Plus qu'un témoignage d'un engagement nationaliste, la volonté de réconciliation du Hamas s'explique donc comme un ultime recours pour sortir de l'impasse.

Ce rapprochement forcé du Hamas avec Ramallah se heurte à une politique israélienne qui a tout intérêt à voir le mouvement islamiste continuer d'administrer seul la bande de Gaza. Pour mener à bien cet objectif, l'Etat hébreu devra nécessairement permettre à la Résistance islamique de bénéficier de certains avantages qui ne se limitent pas à faciliter l'acheminement et le transfert de fonds pour rendre viable la gestion d'un gouvernement à Gaza, mais incluent aussi de laisser le Hamas et les autres factions de résistance palestiniennes jouir d'une certaine autonomie.

LES ERREURS DU PASSÉ

La proposition de cessez-le-feu en dix points présentée par le Hamas et le Djihad islamique le 16 juillet aux autorités égyptiennes participe de cette ambition d'édifier à Gaza une autorité administrée séparément de la Cisjordanie. Demandes relatives à la levée du blocus, à la libération des prisonniers et à l'octroi d'une zone de pêche plus étendue, plusieurs points de cette proposition, concernant notamment le contrôle des points de passage de manière collégiale avec le Qatar ou la Turquie, témoignent d'une volonté d'établir une entité politique dans la bande de Gaza autoadministrée, bien que celle-ci doive rester sous domination israélienne.

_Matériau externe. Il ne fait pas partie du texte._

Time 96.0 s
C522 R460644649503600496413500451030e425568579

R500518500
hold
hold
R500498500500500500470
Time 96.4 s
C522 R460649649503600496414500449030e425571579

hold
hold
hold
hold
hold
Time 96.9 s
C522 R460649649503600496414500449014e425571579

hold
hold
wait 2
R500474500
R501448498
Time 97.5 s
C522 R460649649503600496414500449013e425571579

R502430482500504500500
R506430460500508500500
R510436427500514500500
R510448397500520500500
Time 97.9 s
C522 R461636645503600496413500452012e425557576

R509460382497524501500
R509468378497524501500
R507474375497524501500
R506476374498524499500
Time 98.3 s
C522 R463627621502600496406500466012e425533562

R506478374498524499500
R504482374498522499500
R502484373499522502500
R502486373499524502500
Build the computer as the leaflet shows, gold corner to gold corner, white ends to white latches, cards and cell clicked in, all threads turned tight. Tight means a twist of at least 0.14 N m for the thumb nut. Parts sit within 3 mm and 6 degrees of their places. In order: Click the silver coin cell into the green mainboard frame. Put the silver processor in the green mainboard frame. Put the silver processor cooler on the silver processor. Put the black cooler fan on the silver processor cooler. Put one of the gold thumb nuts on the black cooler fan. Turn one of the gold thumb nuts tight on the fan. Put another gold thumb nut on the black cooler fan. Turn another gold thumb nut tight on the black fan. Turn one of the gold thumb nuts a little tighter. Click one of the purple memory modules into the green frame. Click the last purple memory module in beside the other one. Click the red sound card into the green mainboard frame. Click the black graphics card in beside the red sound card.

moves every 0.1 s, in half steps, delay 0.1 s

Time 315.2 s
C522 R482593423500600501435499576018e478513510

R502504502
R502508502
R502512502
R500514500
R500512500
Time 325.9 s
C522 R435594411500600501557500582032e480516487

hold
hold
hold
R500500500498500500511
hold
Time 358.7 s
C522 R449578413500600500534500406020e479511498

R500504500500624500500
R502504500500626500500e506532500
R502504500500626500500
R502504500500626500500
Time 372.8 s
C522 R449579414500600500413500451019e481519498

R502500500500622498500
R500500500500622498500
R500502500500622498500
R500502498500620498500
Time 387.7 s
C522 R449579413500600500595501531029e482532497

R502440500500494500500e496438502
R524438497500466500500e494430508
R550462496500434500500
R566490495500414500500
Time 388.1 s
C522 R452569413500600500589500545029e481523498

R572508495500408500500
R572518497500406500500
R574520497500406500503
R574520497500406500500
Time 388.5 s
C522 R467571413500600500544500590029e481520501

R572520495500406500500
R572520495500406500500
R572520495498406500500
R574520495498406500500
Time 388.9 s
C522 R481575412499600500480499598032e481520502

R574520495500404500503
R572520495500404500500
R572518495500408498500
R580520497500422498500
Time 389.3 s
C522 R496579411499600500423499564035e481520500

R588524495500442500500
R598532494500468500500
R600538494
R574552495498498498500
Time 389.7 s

Une telle situation, qui voit la stratégie israélienne partiellement converger avec celle du Hamas, n'est pas sans rappeler celle des années 1970, lorsque les Israéliens avaient permis le développement des associations caritatives et religieuses dirigées par les Frères musulmans pour lutter contre l'influence de l'OLP, alors considérée comme une organisation terroriste.

Elle n'est pas sans rappeler non plus les tentatives israéliennes de confier l'administration de la Cisjordanie à la Jordanie et celle de la bande de Gaza à l'Egypte. En gardant la tête du mouvement islamiste hors de l'eau tout en lui refusant le statut de véritable interlocuteur, Israël semble aujourd'hui déterminé à reproduire les erreurs du passé.

Cette stratégie, cependant, est-elle véritablement partagée par le Hamas ? En dépit de ses prétentions nationalistes, le mouvement de la Résistance islamique ne semble pas être capable de contrer le projet israélien dont il peut par ailleurs tirer profit. La question semble désormais être celle du statut de cette entité politique en devenir : si la perspective d'une souveraineté authentique paraît bien compromise, elle nous invite d'ores et déjà à repenser la notion d'Etat, dans un contexte régional où cet idéal-type se trouve aujourd'hui largement mis à mal.

Par Leila Seurat, docteure en science politique et membre du think tank «Noria Research».